CRITIQUE Rainbow 12

Ce volume signe la fin du deuxième cycle et l’espoir pour Mario de pouvoir concrétiser son rêve.
On retrouve pour le début de la 3ème ère, nos amis autours de Mario, prêt à en découdre face à un adversaire lors d’un match de boxe.
La seconde partie, plus chargée en émotions, est axée sur Joe et Megu. Le passé de la jeune fille refait surface quand elle se retrouve nez à nez avec une « vieille connaissance ». Malgré le silence autours de ces « retrouvailles » Joe l’apprend et hors de lui s’attaque à ce nouveau protagoniste, et là…

Un volume sous le signe de l’espoir pour Mario. Son rêve ne restera peut être pas illusoire. Le retour des vieux démons pour la charmante Megu ; le passé douloureux de la demoiselle lui revient dessus tel un boomerang.
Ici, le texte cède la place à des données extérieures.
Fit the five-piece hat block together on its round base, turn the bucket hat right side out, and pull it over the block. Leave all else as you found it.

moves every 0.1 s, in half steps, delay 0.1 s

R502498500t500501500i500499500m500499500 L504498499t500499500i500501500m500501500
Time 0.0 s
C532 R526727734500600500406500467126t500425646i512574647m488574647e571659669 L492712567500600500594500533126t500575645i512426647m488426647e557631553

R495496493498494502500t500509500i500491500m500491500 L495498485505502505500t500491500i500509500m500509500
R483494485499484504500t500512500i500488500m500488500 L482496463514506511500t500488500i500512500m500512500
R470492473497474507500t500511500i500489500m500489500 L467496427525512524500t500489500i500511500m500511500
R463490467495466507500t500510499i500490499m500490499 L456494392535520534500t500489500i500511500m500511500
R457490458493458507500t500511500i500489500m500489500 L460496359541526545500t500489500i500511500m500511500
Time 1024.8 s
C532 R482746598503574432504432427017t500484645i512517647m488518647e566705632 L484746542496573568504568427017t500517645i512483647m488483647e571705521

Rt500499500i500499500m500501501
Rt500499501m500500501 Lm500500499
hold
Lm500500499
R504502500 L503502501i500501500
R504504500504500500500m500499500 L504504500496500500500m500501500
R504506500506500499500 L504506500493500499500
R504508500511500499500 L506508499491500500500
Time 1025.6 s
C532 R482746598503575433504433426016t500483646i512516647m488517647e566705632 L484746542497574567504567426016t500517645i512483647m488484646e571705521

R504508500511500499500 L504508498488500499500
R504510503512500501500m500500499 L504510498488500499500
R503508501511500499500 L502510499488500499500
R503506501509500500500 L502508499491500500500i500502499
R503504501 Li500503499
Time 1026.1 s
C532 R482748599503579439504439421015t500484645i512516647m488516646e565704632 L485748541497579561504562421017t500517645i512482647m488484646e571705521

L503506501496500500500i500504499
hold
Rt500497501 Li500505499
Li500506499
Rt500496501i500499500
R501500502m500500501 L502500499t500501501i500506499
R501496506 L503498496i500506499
Un passé cruel, couvert de larmes, de solitude et d’innocence volée.
L’amour d’un frère pour sa sœur est exprimé avec violence, mais proportionnel aux événements tragiques. Même avec toute la bonne volonté du monde, il est des fois, ou il est impossible de garder son sang froid.

De l’espoir de Mario, on retombe à la noirceur de la pauvre vie passée de Megu. Un changement radical toujours aussi bien retranscrit graphiquement que scénaristiquement.
Rainbow un incontournable.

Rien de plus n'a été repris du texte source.